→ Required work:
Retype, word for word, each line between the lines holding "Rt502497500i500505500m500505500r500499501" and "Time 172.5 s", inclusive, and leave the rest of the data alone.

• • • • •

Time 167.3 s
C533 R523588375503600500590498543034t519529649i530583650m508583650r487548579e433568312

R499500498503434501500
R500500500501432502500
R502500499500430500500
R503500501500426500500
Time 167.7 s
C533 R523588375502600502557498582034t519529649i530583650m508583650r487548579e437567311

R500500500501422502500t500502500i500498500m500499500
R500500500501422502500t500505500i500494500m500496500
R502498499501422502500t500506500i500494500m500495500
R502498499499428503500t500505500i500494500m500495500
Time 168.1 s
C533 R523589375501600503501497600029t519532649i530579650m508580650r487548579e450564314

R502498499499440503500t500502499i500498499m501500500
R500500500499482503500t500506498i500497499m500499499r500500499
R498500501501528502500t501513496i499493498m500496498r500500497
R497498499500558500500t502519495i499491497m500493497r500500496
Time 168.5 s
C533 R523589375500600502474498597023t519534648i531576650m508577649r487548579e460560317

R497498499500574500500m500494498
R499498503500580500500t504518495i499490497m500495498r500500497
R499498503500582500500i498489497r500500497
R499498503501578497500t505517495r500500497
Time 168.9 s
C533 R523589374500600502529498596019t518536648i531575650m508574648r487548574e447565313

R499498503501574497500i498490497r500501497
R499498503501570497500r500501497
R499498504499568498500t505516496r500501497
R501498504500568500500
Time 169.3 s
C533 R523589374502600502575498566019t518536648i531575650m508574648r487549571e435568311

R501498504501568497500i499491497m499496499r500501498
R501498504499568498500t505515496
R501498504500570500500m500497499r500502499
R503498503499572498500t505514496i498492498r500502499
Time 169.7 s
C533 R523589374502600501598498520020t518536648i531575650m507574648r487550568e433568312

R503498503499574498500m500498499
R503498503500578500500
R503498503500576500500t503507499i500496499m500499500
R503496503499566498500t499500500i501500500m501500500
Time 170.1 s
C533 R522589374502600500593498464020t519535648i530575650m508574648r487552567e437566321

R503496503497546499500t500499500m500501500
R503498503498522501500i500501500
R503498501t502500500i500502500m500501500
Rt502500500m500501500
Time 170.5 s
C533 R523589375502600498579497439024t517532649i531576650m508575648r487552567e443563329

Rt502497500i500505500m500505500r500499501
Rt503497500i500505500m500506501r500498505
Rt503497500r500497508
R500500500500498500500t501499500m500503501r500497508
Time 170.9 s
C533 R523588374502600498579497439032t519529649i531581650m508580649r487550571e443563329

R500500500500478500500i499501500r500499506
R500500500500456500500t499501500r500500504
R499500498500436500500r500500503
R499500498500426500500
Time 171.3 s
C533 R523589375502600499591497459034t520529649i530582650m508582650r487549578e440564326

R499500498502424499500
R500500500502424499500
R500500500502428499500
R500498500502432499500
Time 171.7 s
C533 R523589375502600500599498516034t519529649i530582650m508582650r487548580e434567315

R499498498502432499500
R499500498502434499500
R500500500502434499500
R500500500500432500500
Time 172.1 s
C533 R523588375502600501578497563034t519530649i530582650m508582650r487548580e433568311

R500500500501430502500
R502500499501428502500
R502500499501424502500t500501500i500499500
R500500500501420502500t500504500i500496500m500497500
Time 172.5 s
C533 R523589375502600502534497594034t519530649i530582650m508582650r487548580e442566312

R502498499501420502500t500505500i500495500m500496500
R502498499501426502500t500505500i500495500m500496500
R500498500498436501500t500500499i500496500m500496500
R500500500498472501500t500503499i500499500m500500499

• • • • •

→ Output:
Rt502497500i500505500m500505500r500499501
Rt503497500i500505500m500506501r500498505
Rt503497500r500497508
R500500500500498500500t501499500m500503501r500497508
Time 170.9 s
C533 R523588374502600498579497439032t519529649i531581650m508580649r487550571e443563329

R500500500500478500500i499501500r500499506
R500500500500456500500t499501500r500500504
R499500498500436500500r500500503
R499500498500426500500
Time 171.3 s
C533 R523589375502600499591497459034t520529649i530582650m508582650r487549578e440564326

R499500498502424499500
R500500500502424499500
R500500500502428499500
R500498500502432499500
Time 171.7 s
C533 R523589375502600500599498516034t519529649i530582650m508582650r487548580e434567315

R499498498502432499500
R499500498502434499500
R500500500502434499500
R500500500500432500500
Time 172.1 s
C533 R523588375502600501578497563034t519530649i530582650m508582650r487548580e433568311

R500500500501430502500
R502500499501428502500
R502500499501424502500t500501500i500499500
R500500500501420502500t500504500i500496500m500497500
Time 172.5 s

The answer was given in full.